In practice, the bigger story around Glulxa is the broader Glulx ecosystem:
- Inform 6 gained a Glulx back-end early on, allowing existing Inform code to target the larger VM.
- Inform 7, released in 2006, made Glulx the default compilation target for new IF, dramatically increasing the install base of Glulx interpreters.
- Interpreters such as Glulxe (the reference interpreter) and Git (an optimized interpreter) became widely available across desktop, web, and mobile platforms, meaning that anything Glulxa produces will run almost anywhere a modern IF player is installed.
Current Relevance
Glulxa today is a specialist’s tool. The day-to-day work of writing interactive fiction is done in Inform 7, TADS 3, Dialog, or similar high-level systems. Few authors ever need to drop down to Glulx assembly. But Glulxa remains valuable in a handful of situations:
- Studying the Glulx VM by reading and writing small example programs
- Producing test cases for new Glulx interpreters
- Experimenting with code-generation strategies for hypothetical Glulx-targeting compilers
- Building small, hand-tuned demonstrations that show off specific VM features
The combination of an authoritative, openly published specification and a working open-source assembler means that the Glulx platform stays open to anyone curious enough to look under the hood.
Why It Matters
Glulxa is a small piece of a much larger story: the long survival of text-based interactive fiction as a living art form.
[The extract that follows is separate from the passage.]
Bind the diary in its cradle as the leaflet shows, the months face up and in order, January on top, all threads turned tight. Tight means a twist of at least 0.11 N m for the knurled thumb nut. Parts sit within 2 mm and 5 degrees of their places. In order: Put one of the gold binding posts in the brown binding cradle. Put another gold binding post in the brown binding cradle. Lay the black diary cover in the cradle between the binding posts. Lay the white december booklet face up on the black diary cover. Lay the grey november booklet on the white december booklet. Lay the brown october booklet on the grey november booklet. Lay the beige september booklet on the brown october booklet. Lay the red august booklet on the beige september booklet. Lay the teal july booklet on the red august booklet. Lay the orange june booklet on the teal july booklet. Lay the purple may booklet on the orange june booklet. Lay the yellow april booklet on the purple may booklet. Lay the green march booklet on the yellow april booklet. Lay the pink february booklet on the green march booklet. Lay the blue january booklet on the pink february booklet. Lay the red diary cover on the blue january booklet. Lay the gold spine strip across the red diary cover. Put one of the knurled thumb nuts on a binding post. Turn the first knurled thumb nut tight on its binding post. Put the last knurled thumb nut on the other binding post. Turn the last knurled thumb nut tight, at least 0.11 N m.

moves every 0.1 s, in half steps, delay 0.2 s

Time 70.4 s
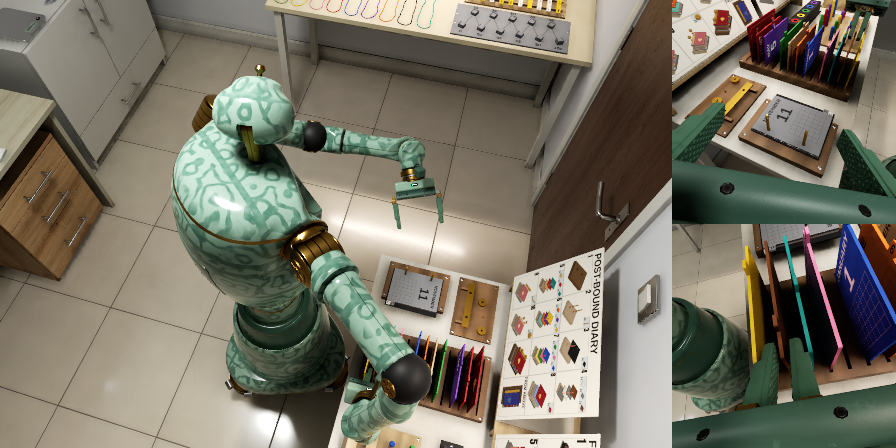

The Z-machine kept Infocom’s games playable for decades; Glulx, and the assemblers and compilers that target it, ensure the same will be true for the modern IF being written today. Tools like Glulxa preserve the option for any sufficiently determined author to bypass every layer of abstraction and speak directly to the virtual machine — a capability that, in a medium built almost entirely on volunteer effort and open formats, is more than a curiosity. It is part of what makes interactive fiction a genuinely durable platform.
Timeline
Notable Uses & Legacy
Hand-coded Glulx experiments
Hobbyists exploring the Glulx instruction set use Glulxa to write small story files directly in assembly rather than going through Inform.
Glulx VM education
Glulxa serves as a teaching aid for understanding the Glulx bytecode format, since assembly mnemonics map closely to the documented opcodes in the Glulx specification.
Compiler back-end prototyping
Developers prototyping alternative compilers targeting Glulx can emit Glulxa source as an intermediate form to inspect generated code before producing binary story files.